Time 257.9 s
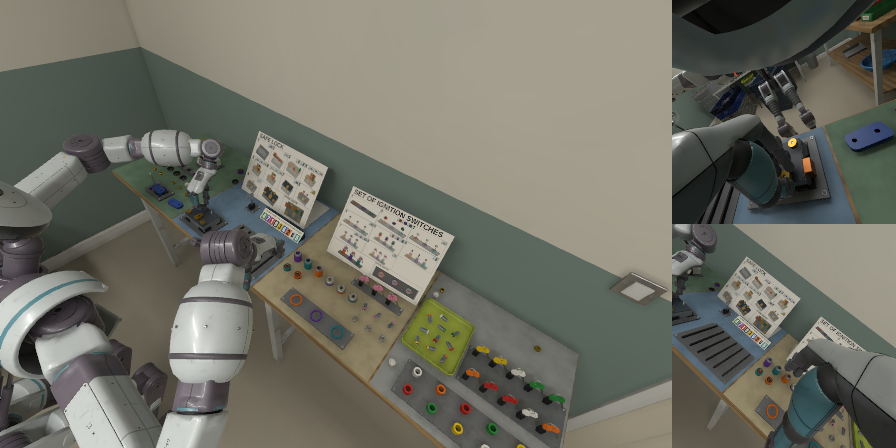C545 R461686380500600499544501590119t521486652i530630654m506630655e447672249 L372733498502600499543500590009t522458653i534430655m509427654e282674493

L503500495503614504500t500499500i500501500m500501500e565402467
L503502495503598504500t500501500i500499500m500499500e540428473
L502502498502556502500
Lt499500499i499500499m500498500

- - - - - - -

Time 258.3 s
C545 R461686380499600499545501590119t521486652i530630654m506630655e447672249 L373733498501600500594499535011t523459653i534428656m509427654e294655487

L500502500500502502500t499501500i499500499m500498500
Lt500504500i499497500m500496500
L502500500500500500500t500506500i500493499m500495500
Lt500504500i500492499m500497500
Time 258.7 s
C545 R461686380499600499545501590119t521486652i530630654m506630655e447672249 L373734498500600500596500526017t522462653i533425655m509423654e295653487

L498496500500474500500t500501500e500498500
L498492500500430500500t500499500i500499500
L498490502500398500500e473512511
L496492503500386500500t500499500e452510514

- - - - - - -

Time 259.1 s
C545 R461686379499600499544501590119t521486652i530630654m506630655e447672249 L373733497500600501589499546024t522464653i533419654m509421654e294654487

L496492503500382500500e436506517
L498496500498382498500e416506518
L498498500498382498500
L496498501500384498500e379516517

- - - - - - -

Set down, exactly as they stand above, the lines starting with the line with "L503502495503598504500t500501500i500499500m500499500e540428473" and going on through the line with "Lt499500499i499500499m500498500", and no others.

L503502495503598504500t500501500i500499500m500499500e540428473
L502502498502556502500
Lt499500499i499500499m500498500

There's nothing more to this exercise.